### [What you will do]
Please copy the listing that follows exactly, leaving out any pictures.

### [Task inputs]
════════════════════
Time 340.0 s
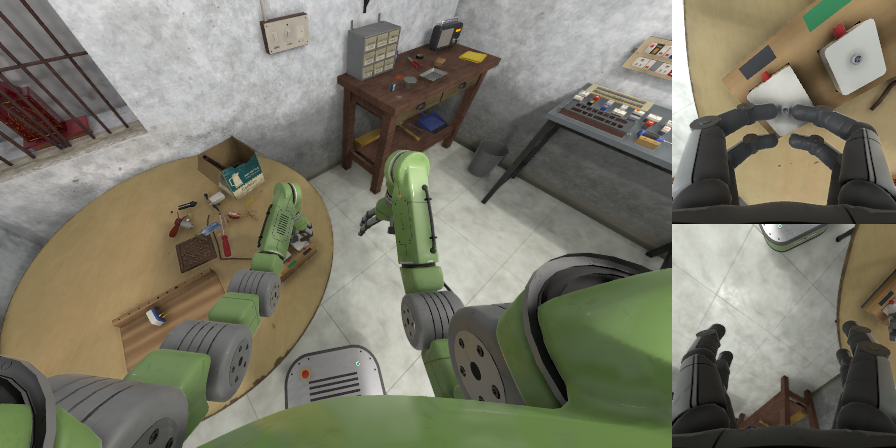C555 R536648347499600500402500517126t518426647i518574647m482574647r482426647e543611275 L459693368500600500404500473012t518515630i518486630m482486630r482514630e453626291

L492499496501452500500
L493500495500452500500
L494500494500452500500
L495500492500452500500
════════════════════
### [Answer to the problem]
Time 340.0 s
C555 R536648347499600500402500517126t518426647i518574647m482574647r482426647e543611275 L459693368500600500404500473012t518515630i518486630m482486630r482514630e453626291

L492499496501452500500
L493500495500452500500
L494500494500452500500
L495500492500452500500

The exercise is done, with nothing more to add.